Progesterone exerts its hormonal effects by binding to specific genomic and nongenomic receptors.1,2 Progesterone regulates the inflammatory processes in the human endometrium during both menstruation and implantation of the embryo.3,4 Inadequate progesterone synthesis results in spontaneous abortions.5 Progesterone has immunomodulating effects on dendritic cells from female mice that result in inhibition of pro-inflammatory cytokine secretion, downregulation of major histocompatibility Class II expression and decreased T-cell proliferation.6 These effects can be reversed by mifepristone, a progesterone antagonist.7 Induction of postimplantation pregnancy termination by the use of high dose mifepristone is related to placental effects of mifepristone rather than on unknown effects of mifepristone on the embryo, ie, preimplantation pregnancy termination. Low dose mifepristone has been shown not to affect ovulation but to alter the in vitro maturation of dendritic cells, which favors the immunorejection of an embryo attempting to implant.8

Selective progesterone receptor modulators

Selective progesterone receptor modulators (SPRMs) are progesterone receptor ligands that exert a multitude of unique in vivo effects that are tissue-selective.9–12 SPRMs function as either agonists, antagonists, or mixed agonist/antagonists, depending upon the progesterone sensitive tissue affected by the SPRM.13,14 Ulipristal, a chemical and pharmacological analog of mifepristone, is a SPRM that is marketed as a second generation EC under the trade name, ella® (Laboratoire HRA Pharma, Paris, France).15–20 The pharmacology, pharmacokinetics, efficacy, and safety of ulipristal as an EC have been recently reviewed.21 Classifying ulipristal as a contraceptive versus classifying ulipristal as a contragestive have been analyzed.22 “This report will use the classical definitions of both abortion and contraceptive.

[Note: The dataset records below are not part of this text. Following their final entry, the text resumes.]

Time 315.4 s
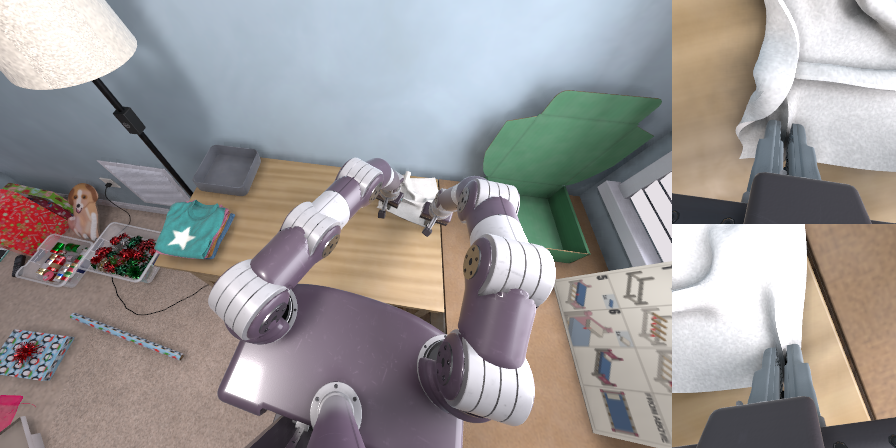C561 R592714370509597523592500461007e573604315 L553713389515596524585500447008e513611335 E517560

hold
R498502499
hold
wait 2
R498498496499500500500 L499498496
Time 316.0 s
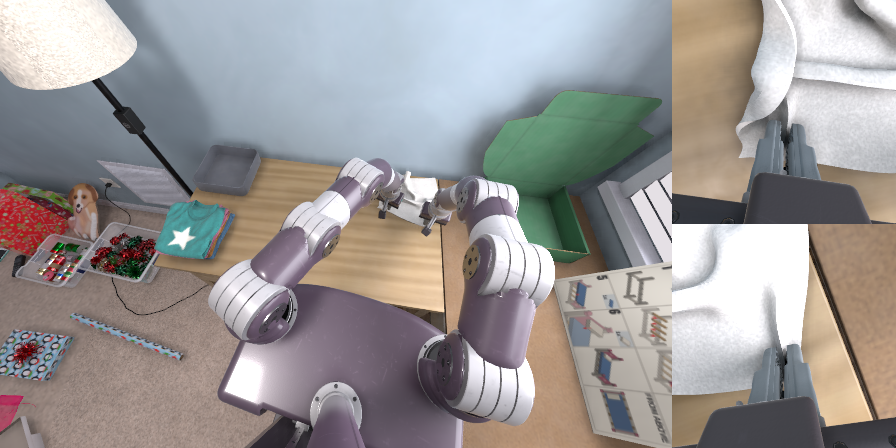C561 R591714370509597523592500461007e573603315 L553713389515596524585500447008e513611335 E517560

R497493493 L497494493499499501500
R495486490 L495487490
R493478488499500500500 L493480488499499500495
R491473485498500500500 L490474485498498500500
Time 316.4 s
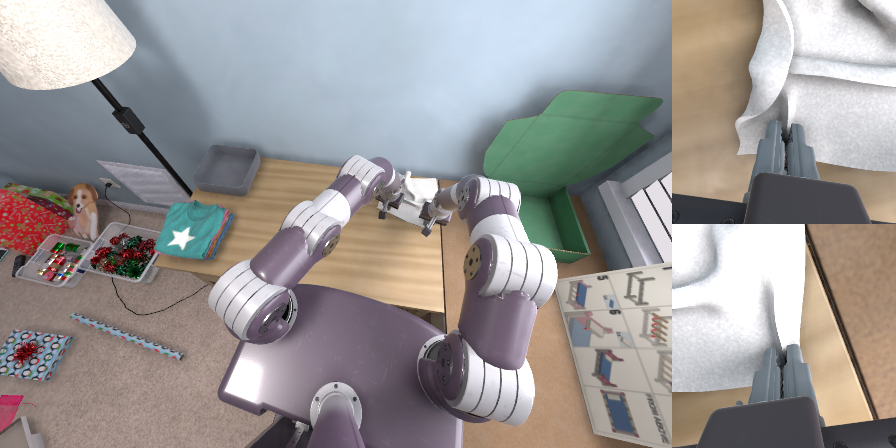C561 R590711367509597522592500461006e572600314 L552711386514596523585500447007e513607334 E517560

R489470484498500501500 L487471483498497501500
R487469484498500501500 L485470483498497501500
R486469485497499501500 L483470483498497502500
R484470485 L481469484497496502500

Abortion is defined as the loss of the embryo occurring either at the preimplantation stage or at the post-implantation stage and contraception is defined as the prevention of fertilization.”

ECs

ECs are employed after a single episode of either unprotected intercourse or condom failure. Levonorgesterel, a first-generation EC, is effective as an EC if taken within 72 hours after intercourse and if taken in the follicular phase and prior to the rising levels of lutenizing hormone (LH).23,24 Mifepristone, but not levonorgestrel, inhibits human blastocyst attachment to an in vitro endometrial culture model.25 Ulipristal’s effectiveness as an EC is extended up to 120 hours after intercourse in the follicular phase and is also effective as an EC if taken during rising LH levels prior to ovulation.26–29

The mechanisms of action of mifepristone and levonorgestrel when used for emergency contraception have been described.24 The mechanism of action of low dose of ulipristal (30 mg) as an EC has been attributed exclusively to the mechanism of delaying ovulation for several days until the deposited sperm are no longer capable of fertilizing the ovum.27,30,31 Because ulipristal has a long biological half-life of 32 hours, it is able to delay ovulation past the life span of sperm.21 To date, there have been no reports of any immunopharmacologic adverse reactions attributed to the delay of ovulation by ulipristal. Sperm are capable of fertilizing an ovum from a few minutes after intercourse up to 5 days (120 hours) later by those sperm that were stored in the cervical crypts. On the other hand, the ovum is only capable of being fertilized for 24 hours after ovulation.32,33 Ulipristal has a placebo effect when both unprotected intercourse and the administration of ulipristal occur more than 24 hours after ovulation. However, there is a unique circumstance and time period in which ulipristal would have a direct abortifacient effect rather than a contraceptive effect. When unprotected intercourse occurs within the fertility window (ie, less than 120 hours (5 days) before ovulation or not more than 24 hours after ovulation) and ulipristal is taken after fertilization, then ulipristal would have an abortifacient effect. An abortifacient effect of ulipristal can occur when ulipristal is taken post-fertilization but prior to implantation, when the progesterone levels are relatively low. The following analysis proposes that ulipristal unleashes an immunological attack on the implanting embryo.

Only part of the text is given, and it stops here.